INFO GLOBAL INDONESIA
Redaksi: infoglobalindonesia.com
Minggu, 25/01/2026|| 29.52 Wib.

IGI Com ​TEBO. //– Pengelolaan Dana Desa (DD) di Desa Sungai Rambai, Kecamatan Tebo Ulu, Kabupaten Tebo, tahun anggaran 2025 kini tengah menjadi sorotan tajam. Pasalnya, program ketahanan pangan berupa penanaman jagung yang menelan anggaran ratusan juta rupiah berakhir dengan kegagalan total. Bukannya memanen hasil, lahan jagung tersebut kini justru beralih fungsi menjadi lahan gembalaan sapi warga.

Ketahanan Pangan yang “Layu” Sebelum Berkembang.

​Keresahan warga bermula dari alokasi dana sebesar Rp159.000.000 yang diperuntukkan bagi Badan Usaha Milik Desa (BUMDES) dalam kegiatan ketahanan pangan. Ironisnya, proses awal program ini dinilai tidak transparan. Menurut pengakuan warga, pembentukan pengurus BUMDES hingga penentuan lokasi lahan dilakukan tanpa melalui mekanisme musyawarah desa yang sah. ​Hasilnya pun memprihatinkan. Proyek jagung yang diharapkan mampu mendongkrak ekonomi desa justru gagal total. Warga mencurigai adanya indikasi penggelembungan dana (mark-up) yang masif.

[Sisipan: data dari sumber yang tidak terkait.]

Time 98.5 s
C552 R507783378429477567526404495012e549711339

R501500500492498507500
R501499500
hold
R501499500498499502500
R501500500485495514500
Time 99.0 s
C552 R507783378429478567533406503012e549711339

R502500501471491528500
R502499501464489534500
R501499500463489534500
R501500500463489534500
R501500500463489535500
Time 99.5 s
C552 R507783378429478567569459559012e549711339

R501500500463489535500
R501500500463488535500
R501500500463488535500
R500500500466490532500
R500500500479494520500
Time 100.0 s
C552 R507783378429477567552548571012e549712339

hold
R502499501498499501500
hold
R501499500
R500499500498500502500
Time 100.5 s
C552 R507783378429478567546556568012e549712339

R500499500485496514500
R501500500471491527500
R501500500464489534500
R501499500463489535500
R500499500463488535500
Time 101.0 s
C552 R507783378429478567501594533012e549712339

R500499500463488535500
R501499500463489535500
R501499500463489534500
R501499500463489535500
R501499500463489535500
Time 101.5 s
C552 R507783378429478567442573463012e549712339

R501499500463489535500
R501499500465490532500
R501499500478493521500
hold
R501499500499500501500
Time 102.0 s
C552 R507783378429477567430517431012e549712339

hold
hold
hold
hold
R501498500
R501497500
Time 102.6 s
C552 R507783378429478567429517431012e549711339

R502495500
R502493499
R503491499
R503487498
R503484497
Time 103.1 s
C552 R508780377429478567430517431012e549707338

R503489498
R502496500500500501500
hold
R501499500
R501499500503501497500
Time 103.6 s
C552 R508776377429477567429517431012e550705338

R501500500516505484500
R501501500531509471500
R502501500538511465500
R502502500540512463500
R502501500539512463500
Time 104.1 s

​”Kami hitung-hitung secara kasar, mulai dari olah lahan, bibit, pagar kawat, hingga bak penampung air, paling banyak habis sekitar Rp30.000.000. Pertanyaannya, sisa seratus juta lebih itu dikemanakan?” ujar salah satu warga yang meminta identitasnya dirahasiakan.

Anggaran Voli Turut Dipertanyakan

​Tak hanya soal jagung, warga juga menyoroti bantuan kegiatan lapangan voli. Dari pagu anggaran sebesar Rp40.000.000, fisik bangunan yang ada di lapangan diperkirakan hanya menghabiskan dana sekitar Rp15.000.000. Selisih dana yang cukup besar ini memicu kekesalan masyarakat yang merasa hak-hak pembangunan mereka dipangkas demi kepentingan oknum tertentu.

Tujuan BUMDES yang Melenceng
​Sejatinya, menurut Permendesa PDTT, tujuan utama dana BUMDES adalah:
– ​Meningkatkan perekonomian desa.
– ​Meningkatkan pendapatan asli desa (PADes).
– ​Meningkatkan pengolahan potensi sumber daya alam desa.
– ​Menjadi pilar kegiatan ekonomi desa yang inklusif.

​Namun, yang terjadi di Desa Sungai Rambai justru sebaliknya. Anggaran yang seharusnya menjadi modal usaha produktif malah menimbulkan kecurigaan publik atas adanya kongkalikong antara Ketua BUMDES dan Kepala Desa.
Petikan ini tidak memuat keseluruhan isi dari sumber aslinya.